Хотя с "пристальным" взглядом я, наверное, загнул...
Обыкновенные женщины (из тех, которых я помню), обыкновенно смотрели, да и комнаты мало чем отличались от тех, в которых мы и сами работали и работаем. Ну и что - что стоял огромный сейф или даже два? И в наших комнатах - по крайней мере в некоторых, тоже стояли эти железные ящики, и те, у кого они были, по молодости лет, естественно, этим гордились, убеждая сами себя в том, что там хранятся какие-нибудь редакционные тайны.
Но в сейфах кадровиков никаких редакционных тайн не было - там хранились наши личные дела.
За свою жизнь я работал в четырех редакциях. Значит, в моей жизни было три личных дела (в "Новой газете" в девяностые все уже как-то проще). Я никогда не знал, что там находится - какие мои грехи перечислены (а, может, и не перечислены), какие справки о моей личной жизни подшиты, какие даты проставлены в графах между "жил и умер". Но, скорее всего, ничего там такого и не было, и нет - обычная канцелярская ерунда.
Но только знаю, что именно в отделы кадров заходили незнакомые для редакционного народа люди, и если кто из газетчиков нечаянно врывался туда за какой-нибудь очередной справкой, то разговор там мгновенно смолкал и не вовремя ворвавшийся репортер натыкался на взгляд завкадрами: не добродушно-равнодушный, как обычно бывало, а на чужой, жесткий, холодный.
Этим отличался любой другой редакционный кабинет от того самого в момент посещения куратора из КГБ. А кураторы тогда были приставлены к каждой редакции.

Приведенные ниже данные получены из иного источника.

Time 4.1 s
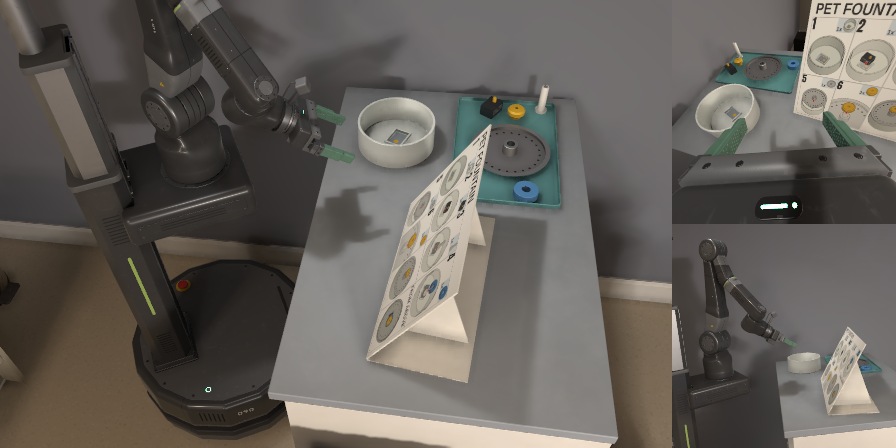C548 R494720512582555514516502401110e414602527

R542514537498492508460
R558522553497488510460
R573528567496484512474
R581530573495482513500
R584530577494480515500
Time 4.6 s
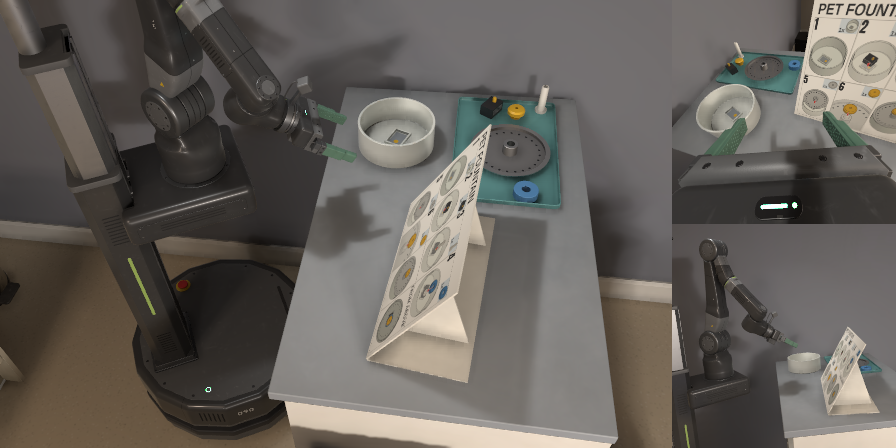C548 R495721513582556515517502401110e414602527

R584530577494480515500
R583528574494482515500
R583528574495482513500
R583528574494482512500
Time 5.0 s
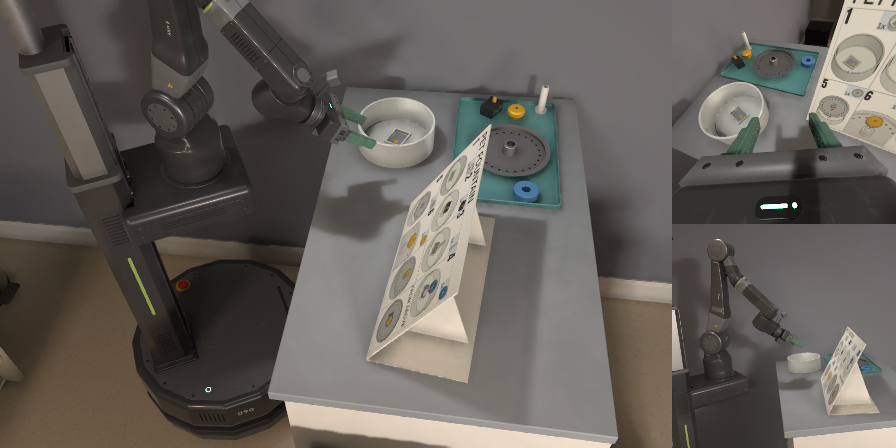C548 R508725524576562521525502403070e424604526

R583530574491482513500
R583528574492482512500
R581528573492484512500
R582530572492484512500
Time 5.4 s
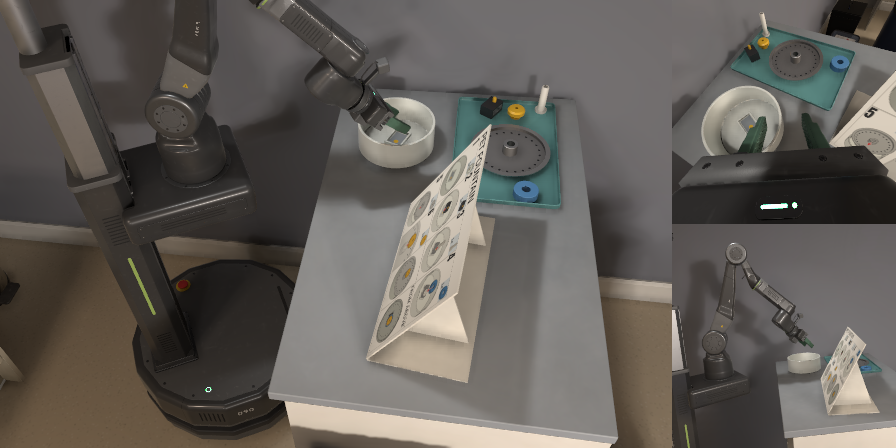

В "Комсомолке" я о них не знал, только догадывался, точно так же, как и о тех, кто являлся агентами КГБ: это была, кстати, особенно в семидесятых, постоянная тема для разговоров. Но встретился с ними в "Литгазете", да и то уже после горбачевской перестройки, когда эти сменяющие друг друга "Сергеи", "Жени", "Игори", приходя в редакцию, не особенно скрывали свою принадлежность к органам. Переговорив с нашими кадровиками, они шатались потом по редакционным коридорам и даже жаловались на бардак в своей системе (это был конец 90-го - начало 91-го). Помню, один из них, по-моему, его звали Игорем, когда мы столкнулись рядом с нашим отделом кадров, вдруг сказал: "Знаешь, зачем я приходил? За оперативными данными на Юрия Бондарева!" - "Чего?" - растерянно спросил я. - "Да у него юбилей... Наши должны приветственный адрес писать..." Хотя этот Игорь, естественно, скромничал. Позже я узнал, что в здании редакции прослушивались десять кабинетов, и именно кураторы из КГБ еженедельно знакомились со всеми этими записями, уж не говорю о том, что они спрашивали и что им рассказывали в нашем отделе кадров.
Да, отделы кадров были теми форпостами, откуда потом загоняли людей в стукачи. Хотя, как и в любой бюрократической системе, там творилось черт знает что и были в них и кадровики с человеческим лицом.
Процитирую письмо, полученное мною из Киева от Дмитрия Игнатьевича Фурманова, работавшего начальником отдела кадров.
"Отдел кадров - это банк демографических данных на всех, и потому кадровик - находка для КГБ. От вербовщиков в звании до капитана я отбивался собственной грудью с орденскими планками, а принципиальным майорам и выше заводил волынку на манер Швейка. Альянс не состоялся, хотя в нужные бумаги они нос совали. И не только нос, но и своих людей.
В "Укргипропроме", где я начинал кадровиком, в спецчасти сидели подполковники КГБ запаса Дьяченко и Усатюк. Когда гданьские корабелы затеяли забастовку, получаю приказ: учредить круглосуточное дежурство ответственных работников и... (цитирую приказ) "через каждые два часа докладывать дежурному по ДСК-1 о настроениях рабочих и ИТР".
Звоню своему начальнику:
- Ты умный человек, как же ты мог сочинить такой идиотский приказ? Где взять столько "ответственных", когда неизвестно, сколько дней продлится там у них забастовка? И потом эти доклады через каждые два часа?!
С дежурными выкручивайся сам, а регулярная информация - требование секретаря парткома. Звоню секретарю:
- Ты же знаешь, что наши участки разбросаны по окраинам Киева. Какой же инспектор будет бегать вокруг города за "настроениями и высказываниями"?
Он мне:
- Приказ свыше...
Плюнул я в трубку, а через час звонок:
- Ладно, докладывай раз в сутки после работы. В сердцах выдал забытый фронтовой жаргон, а через день пригласили меня в Печорский райком партии, и безусый партбосс долго-долго меня воспитывал, пока я не взмолился:
- Господи, как же можно бояться своего народа, чтобы из-за братьев-поляков поднять такой тарарам?! И вообще, где Польша, а где Киев?!